Analysis of large sets of information has increasingly being outsourced to computers and algorithms. But analysis of spoken (or written) content is much more complex that that of numbers. We accepted the challenge to analyze the sentiment of Austrian representatives – and have come up with the first results.
Development as a team
The minutes of the Austrian Parliament are published on published on its homepage. The initiative “Open Parliament” is working on making this information more readily available to the public. Our goal was to analyze these minutes in depth. For this a broad set of skills and know-how is needed. Within the research project VALiD, a cooperation between the University of Applied Science St.Pölten, the University of Applied the Vienna University and the drahtwarenhandlung, just this skills are combined. The aim of this project is to analyze information over the course of time. For this we developed Natural Language Programming (NLP) algorithms which we then applied onto the parliamentary speeches of the past 20 years. This gives us the ability to not only count “words” (e.g. which party has the most interjections, which representative is talking the most, when are what topics being discussed) but to analyze content.
Together with political scientists (also from Vienna University) we developed algorithms which are trained to identify negativity. I.e. classify sentences according to their negativity between 0 (not negative) and 1 (very negative). This process, called sentiment analysis, is a very complex one, as language is much more complicated to understand than numbers (e.g. sarcasm). In addition the German language is even more complex than the English – for which the majority of NLP theory exists. Also we had to find out that even humans cannot reliably agree on what “negative” is. Frequently different individuals rated the same sentence with not negative and very negative.
But soon we could show that out classifier worked not only stable, but also produced meaningful results. In the meantime these have been presented at the ECPR-confernce (European Consortium for Political Research) in Nottingham with a second paper already accepted for the ICA in San Diego (International Communication Association).
The first theses we tested were very simple. The idea was to use this thesis for verification of the algorithm. For example that Ewald Stadler’s speeches, a notorious politician, will rank among the negative ones.
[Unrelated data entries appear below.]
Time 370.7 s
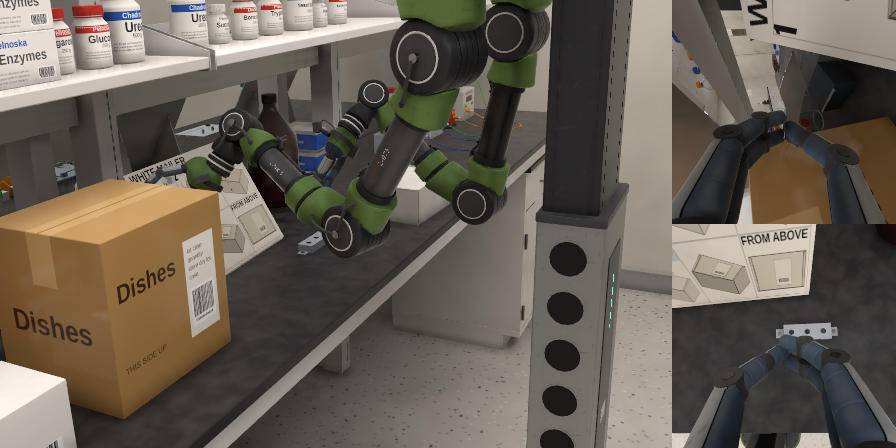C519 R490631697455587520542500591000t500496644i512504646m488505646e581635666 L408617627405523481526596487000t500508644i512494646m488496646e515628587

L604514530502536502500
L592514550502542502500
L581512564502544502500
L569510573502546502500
Or that opposition parties will be more negative than the government. For both our classifying algorithm showed positive results. Ewald Stalder did not only make it into the Top 10 od negative politicians. He made it into the Top 10 twice (note: he changed party affiliation during his career).
The difference between opposition and government is clearly visible
Next it was about testing more complex theses. One was the change of negativity over the course of time. The thesis was that negativity increases prior to elections and decreases during the period of governance. This was as well supported by the algorithm. Hence it was now to use the algorithm to really analyze the data.
Negativity during periods of governance
One of the findings was that the speeches of the SPÖ (social democratic party, left wing) significantly increased in negativity during the time as opposition party (2000 – 2008), only to drop to pre-opposition levels once again in government. The FPÖ (freedom party, right wing), in contrast, did not diminish in negativity while in government during that time – but had a sharp increase when again in opposition.
Negativity of speeches by the SPÖ (red) and the FPÖ (blue)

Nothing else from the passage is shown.